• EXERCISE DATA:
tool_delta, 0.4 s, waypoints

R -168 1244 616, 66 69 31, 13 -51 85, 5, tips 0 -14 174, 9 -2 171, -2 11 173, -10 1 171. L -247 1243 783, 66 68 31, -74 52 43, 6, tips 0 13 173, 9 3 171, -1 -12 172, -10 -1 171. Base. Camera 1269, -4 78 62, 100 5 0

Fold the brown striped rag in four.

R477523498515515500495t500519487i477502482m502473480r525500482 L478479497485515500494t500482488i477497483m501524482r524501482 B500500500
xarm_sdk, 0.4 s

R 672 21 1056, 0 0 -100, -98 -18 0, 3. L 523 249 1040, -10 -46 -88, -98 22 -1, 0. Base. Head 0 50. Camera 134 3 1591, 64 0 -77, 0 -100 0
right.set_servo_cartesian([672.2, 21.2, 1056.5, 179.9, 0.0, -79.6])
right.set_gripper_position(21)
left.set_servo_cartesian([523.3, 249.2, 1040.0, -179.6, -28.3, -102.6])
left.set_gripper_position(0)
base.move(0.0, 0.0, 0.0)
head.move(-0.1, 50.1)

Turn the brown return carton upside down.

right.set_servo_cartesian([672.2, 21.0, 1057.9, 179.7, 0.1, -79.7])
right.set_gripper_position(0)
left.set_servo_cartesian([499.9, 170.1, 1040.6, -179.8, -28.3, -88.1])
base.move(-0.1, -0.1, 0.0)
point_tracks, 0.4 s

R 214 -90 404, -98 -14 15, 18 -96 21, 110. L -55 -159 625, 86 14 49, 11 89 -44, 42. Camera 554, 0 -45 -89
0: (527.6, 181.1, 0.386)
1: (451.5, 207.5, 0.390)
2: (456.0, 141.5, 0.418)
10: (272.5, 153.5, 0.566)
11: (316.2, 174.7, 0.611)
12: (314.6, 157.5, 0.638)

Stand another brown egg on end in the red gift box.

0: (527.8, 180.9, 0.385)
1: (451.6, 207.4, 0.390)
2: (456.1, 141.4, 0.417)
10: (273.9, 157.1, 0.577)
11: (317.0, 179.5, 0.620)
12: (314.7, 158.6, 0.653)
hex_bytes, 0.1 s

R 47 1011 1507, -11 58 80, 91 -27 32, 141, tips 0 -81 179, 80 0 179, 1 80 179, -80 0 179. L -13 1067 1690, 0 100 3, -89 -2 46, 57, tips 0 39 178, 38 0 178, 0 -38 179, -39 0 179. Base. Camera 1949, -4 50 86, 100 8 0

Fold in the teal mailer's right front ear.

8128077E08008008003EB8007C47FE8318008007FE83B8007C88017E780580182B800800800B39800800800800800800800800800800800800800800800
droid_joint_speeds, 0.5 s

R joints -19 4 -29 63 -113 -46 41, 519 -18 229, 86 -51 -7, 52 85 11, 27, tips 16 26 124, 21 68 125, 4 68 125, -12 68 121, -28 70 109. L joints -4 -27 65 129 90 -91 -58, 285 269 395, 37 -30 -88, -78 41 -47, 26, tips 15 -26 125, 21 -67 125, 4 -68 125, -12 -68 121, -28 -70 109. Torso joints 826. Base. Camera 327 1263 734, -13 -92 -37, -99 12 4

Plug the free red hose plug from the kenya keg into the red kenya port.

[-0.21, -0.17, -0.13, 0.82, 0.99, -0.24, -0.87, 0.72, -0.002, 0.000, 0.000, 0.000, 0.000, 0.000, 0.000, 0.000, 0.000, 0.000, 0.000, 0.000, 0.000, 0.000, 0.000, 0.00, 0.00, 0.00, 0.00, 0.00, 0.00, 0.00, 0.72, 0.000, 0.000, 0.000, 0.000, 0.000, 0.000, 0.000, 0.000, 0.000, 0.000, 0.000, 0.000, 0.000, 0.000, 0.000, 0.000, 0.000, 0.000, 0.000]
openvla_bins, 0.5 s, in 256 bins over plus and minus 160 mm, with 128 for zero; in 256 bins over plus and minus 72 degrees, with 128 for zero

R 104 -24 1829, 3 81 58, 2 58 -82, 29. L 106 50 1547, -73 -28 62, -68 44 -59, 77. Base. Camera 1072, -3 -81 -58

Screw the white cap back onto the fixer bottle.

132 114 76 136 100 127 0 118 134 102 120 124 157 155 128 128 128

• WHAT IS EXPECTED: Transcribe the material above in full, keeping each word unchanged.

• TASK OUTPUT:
tool_delta, 0.4 s, waypoints

R -168 1244 616, 66 69 31, 13 -51 85, 5, tips 0 -14 174, 9 -2 171, -2 11 173, -10 1 171. L -247 1243 783, 66 68 31, -74 52 43, 6, tips 0 13 173, 9 3 171, -1 -12 172, -10 -1 171. Base. Camera 1269, -4 78 62, 100 5 0

Fold the brown striped rag in four.

R477523498515515500495t500519487i477502482m502473480r525500482 L478479497485515500494t500482488i477497483m501524482r524501482 B500500500
xarm_sdk, 0.4 s

R 672 21 1056, 0 0 -100, -98 -18 0, 3. L 523 249 1040, -10 -46 -88, -98 22 -1, 0. Base. Head 0 50. Camera 134 3 1591, 64 0 -77, 0 -100 0
right.set_servo_cartesian([672.2, 21.2, 1056.5, 179.9, 0.0, -79.6])
right.set_gripper_position(21)
left.set_servo_cartesian([523.3, 249.2, 1040.0, -179.6, -28.3, -102.6])
left.set_gripper_position(0)
base.move(0.0, 0.0, 0.0)
head.move(-0.1, 50.1)

Turn the brown return carton upside down.

right.set_servo_cartesian([672.2, 21.0, 1057.9, 179.7, 0.1, -79.7])
right.set_gripper_position(0)
left.set_servo_cartesian([499.9, 170.1, 1040.6, -179.8, -28.3, -88.1])
base.move(-0.1, -0.1, 0.0)
point_tracks, 0.4 s

R 214 -90 404, -98 -14 15, 18 -96 21, 110. L -55 -159 625, 86 14 49, 11 89 -44, 42. Camera 554, 0 -45 -89
0: (527.6, 181.1, 0.386)
1: (451.5, 207.5, 0.390)
2: (456.0, 141.5, 0.418)
10: (272.5, 153.5, 0.566)
11: (316.2, 174.7, 0.611)
12: (314.6, 157.5, 0.638)

Stand another brown egg on end in the red gift box.

0: (527.8, 180.9, 0.385)
1: (451.6, 207.4, 0.390)
2: (456.1, 141.4, 0.417)
10: (273.9, 157.1, 0.577)
11: (317.0, 179.5, 0.620)
12: (314.7, 158.6, 0.653)
hex_bytes, 0.1 s

R 47 1011 1507, -11 58 80, 91 -27 32, 141, tips 0 -81 179, 80 0 179, 1 80 179, -80 0 179. L -13 1067 1690, 0 100 3, -89 -2 46, 57, tips 0 39 178, 38 0 178, 0 -38 179, -39 0 179. Base. Camera 1949, -4 50 86, 100 8 0

Fold in the teal mailer's right front ear.

8128077E08008008003EB8007C47FE8318008007FE83B8007C88017E780580182B800800800B39800800800800800800800800800800800800800800800
droid_joint_speeds, 0.5 s

R joints -19 4 -29 63 -113 -46 41, 519 -18 229, 86 -51 -7, 52 85 11, 27, tips 16 26 124, 21 68 125, 4 68 125, -12 68 121, -28 70 109. L joints -4 -27 65 129 90 -91 -58, 285 269 395, 37 -30 -88, -78 41 -47, 26, tips 15 -26 125, 21 -67 125, 4 -68 125, -12 -68 121, -28 -70 109. Torso joints 826. Base. Camera 327 1263 734, -13 -92 -37, -99 12 4

Plug the free red hose plug from the kenya keg into the red kenya port.

[-0.21, -0.17, -0.13, 0.82, 0.99, -0.24, -0.87, 0.72, -0.002, 0.000, 0.000, 0.000, 0.000, 0.000, 0.000, 0.000, 0.000, 0.000, 0.000, 0.000, 0.000, 0.000, 0.000, 0.00, 0.00, 0.00, 0.00, 0.00, 0.00, 0.00, 0.72, 0.000, 0.000, 0.000, 0.000, 0.000, 0.000, 0.000, 0.000, 0.000, 0.000, 0.000, 0.000, 0.000, 0.000, 0.000, 0.000, 0.000, 0.000, 0.000]
openvla_bins, 0.5 s, in 256 bins over plus and minus 160 mm, with 128 for zero; in 256 bins over plus and minus 72 degrees, with 128 for zero

R 104 -24 1829, 3 81 58, 2 58 -82, 29. L 106 50 1547, -73 -28 62, -68 44 -59, 77. Base. Camera 1072, -3 -81 -58

Screw the white cap back onto the fixer bottle.

132 114 76 136 100 127 0 118 134 102 120 124 157 155 128 128 128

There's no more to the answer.